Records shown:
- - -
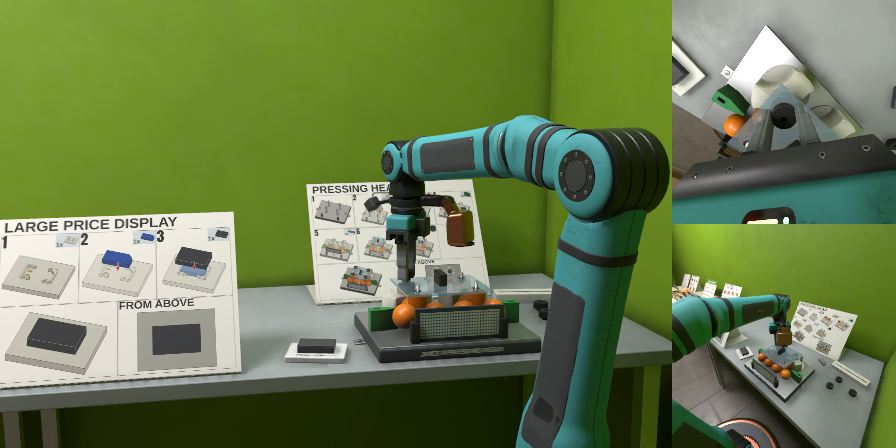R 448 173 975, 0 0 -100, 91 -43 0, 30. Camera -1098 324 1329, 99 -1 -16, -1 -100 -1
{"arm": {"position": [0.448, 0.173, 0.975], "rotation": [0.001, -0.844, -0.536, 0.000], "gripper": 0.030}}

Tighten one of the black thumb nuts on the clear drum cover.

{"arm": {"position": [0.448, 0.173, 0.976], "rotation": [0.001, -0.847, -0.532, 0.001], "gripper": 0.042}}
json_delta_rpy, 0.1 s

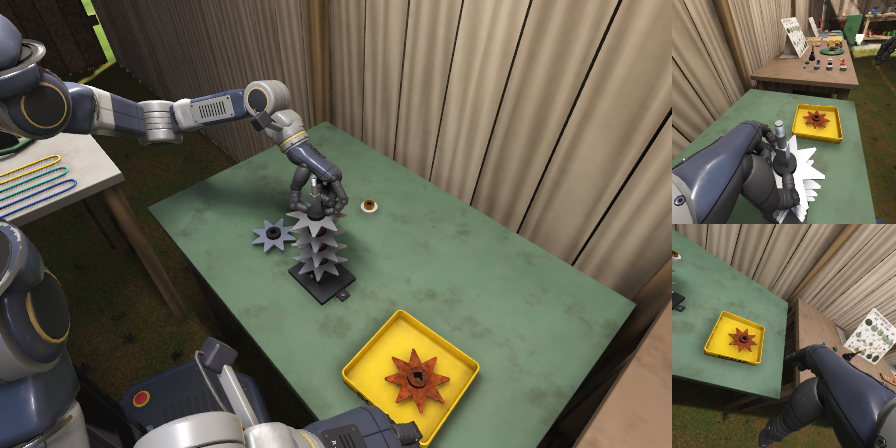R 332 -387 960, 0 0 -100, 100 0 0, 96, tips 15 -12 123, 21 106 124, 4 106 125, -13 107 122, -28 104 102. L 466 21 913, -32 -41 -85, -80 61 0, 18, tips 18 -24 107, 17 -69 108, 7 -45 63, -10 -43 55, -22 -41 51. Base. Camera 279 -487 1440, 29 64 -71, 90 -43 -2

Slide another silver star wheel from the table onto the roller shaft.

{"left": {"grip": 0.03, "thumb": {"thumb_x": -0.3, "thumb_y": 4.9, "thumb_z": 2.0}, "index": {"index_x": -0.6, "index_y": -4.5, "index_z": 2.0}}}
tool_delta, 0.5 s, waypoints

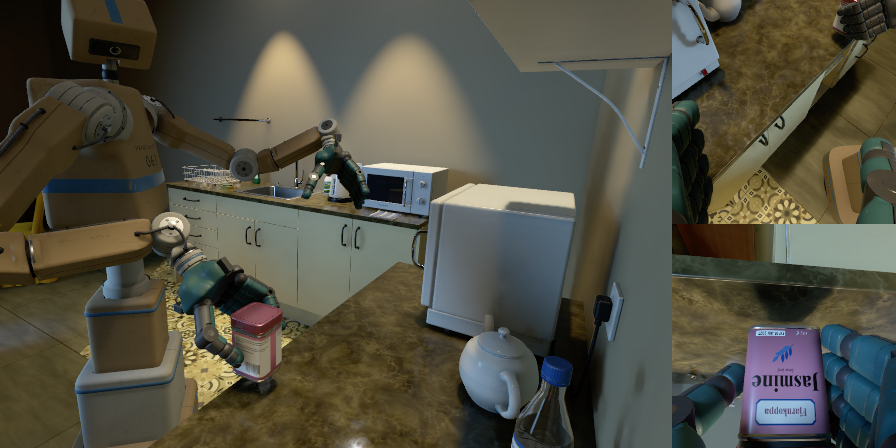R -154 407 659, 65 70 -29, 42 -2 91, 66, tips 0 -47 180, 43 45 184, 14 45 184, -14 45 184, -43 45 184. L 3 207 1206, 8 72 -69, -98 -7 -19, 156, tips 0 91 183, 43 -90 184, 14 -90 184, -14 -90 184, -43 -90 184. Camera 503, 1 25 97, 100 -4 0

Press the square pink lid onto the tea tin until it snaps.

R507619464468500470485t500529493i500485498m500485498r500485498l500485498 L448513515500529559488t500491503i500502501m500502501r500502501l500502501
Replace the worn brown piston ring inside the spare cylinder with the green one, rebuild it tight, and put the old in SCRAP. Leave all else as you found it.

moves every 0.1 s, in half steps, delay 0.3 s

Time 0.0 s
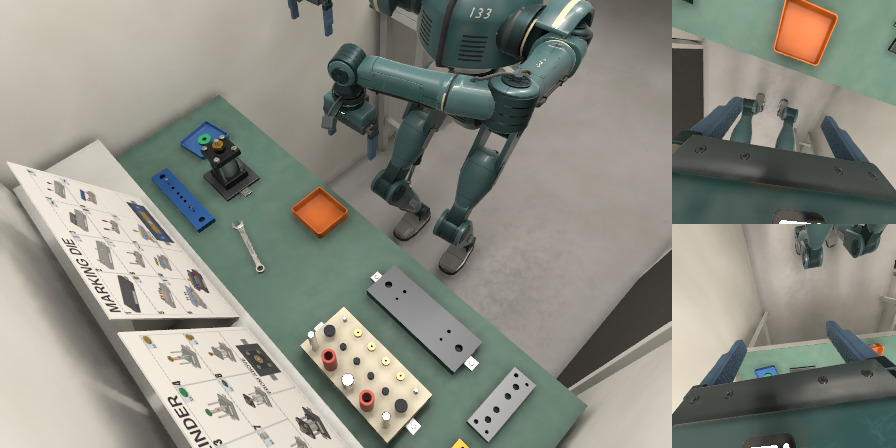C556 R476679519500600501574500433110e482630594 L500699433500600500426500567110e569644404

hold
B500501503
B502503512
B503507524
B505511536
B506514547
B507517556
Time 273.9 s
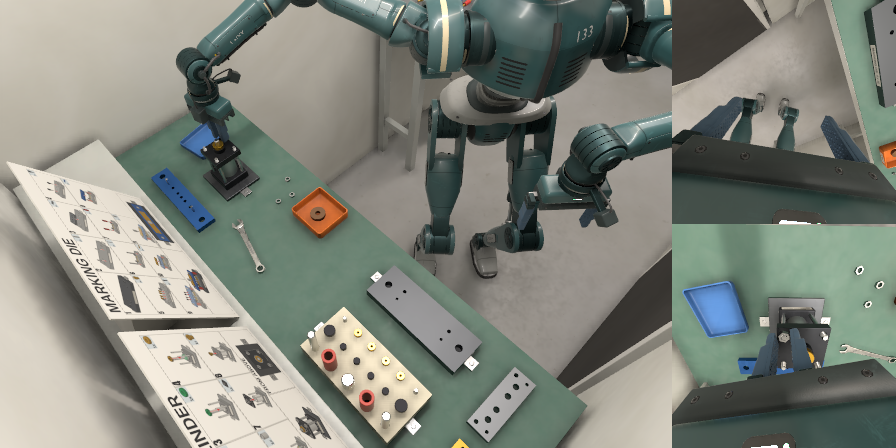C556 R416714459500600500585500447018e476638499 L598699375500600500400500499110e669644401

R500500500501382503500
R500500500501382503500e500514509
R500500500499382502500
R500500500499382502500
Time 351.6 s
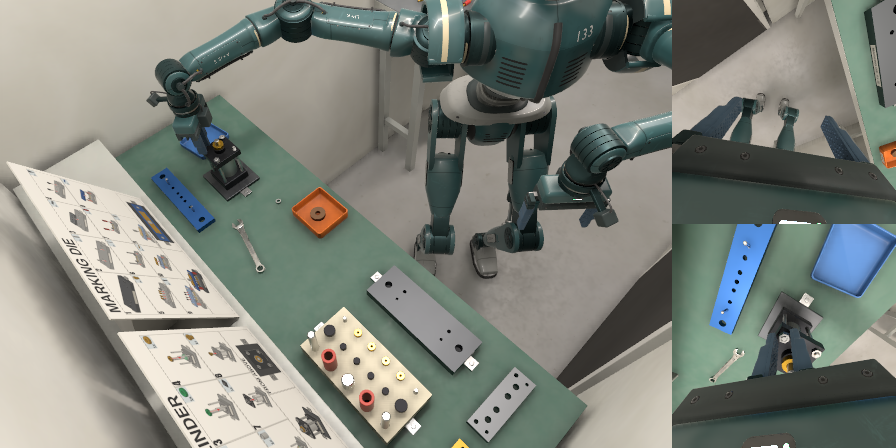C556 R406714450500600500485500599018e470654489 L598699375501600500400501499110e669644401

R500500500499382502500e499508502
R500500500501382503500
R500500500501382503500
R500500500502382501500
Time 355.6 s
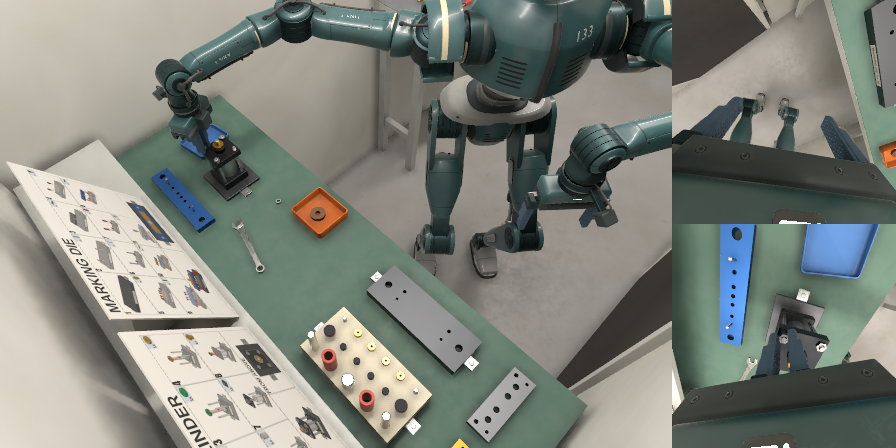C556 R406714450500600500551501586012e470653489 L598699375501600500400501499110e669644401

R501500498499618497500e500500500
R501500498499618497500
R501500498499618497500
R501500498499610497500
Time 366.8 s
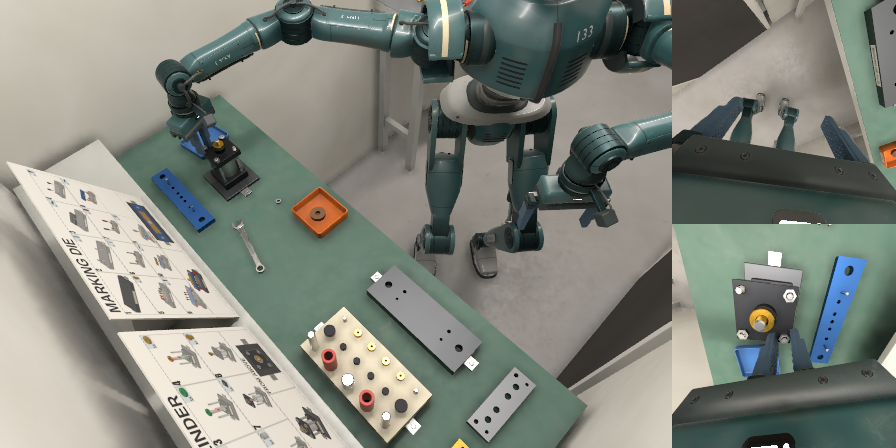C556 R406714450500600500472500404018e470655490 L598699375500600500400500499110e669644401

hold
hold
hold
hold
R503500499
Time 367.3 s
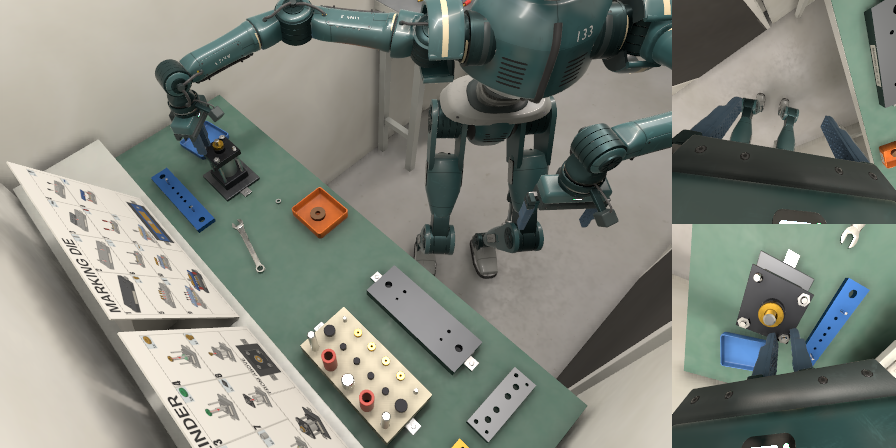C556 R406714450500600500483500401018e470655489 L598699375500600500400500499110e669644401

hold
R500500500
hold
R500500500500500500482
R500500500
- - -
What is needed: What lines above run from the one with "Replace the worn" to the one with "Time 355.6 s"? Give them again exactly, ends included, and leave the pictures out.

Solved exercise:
Replace the worn brown piston ring inside the spare cylinder with the green one, rebuild it tight, and put the old in SCRAP. Leave all else as you found it.

moves every 0.1 s, in half steps, delay 0.3 s

Time 0.0 s
C556 R476679519500600501574500433110e482630594 L500699433500600500426500567110e569644404

hold
B500501503
B502503512
B503507524
B505511536
B506514547
B507517556
Time 273.9 s
C556 R416714459500600500585500447018e476638499 L598699375500600500400500499110e669644401

R500500500501382503500
R500500500501382503500e500514509
R500500500499382502500
R500500500499382502500
Time 351.6 s
C556 R406714450500600500485500599018e470654489 L598699375501600500400501499110e669644401

R500500500499382502500e499508502
R500500500501382503500
R500500500501382503500
R500500500502382501500
Time 355.6 s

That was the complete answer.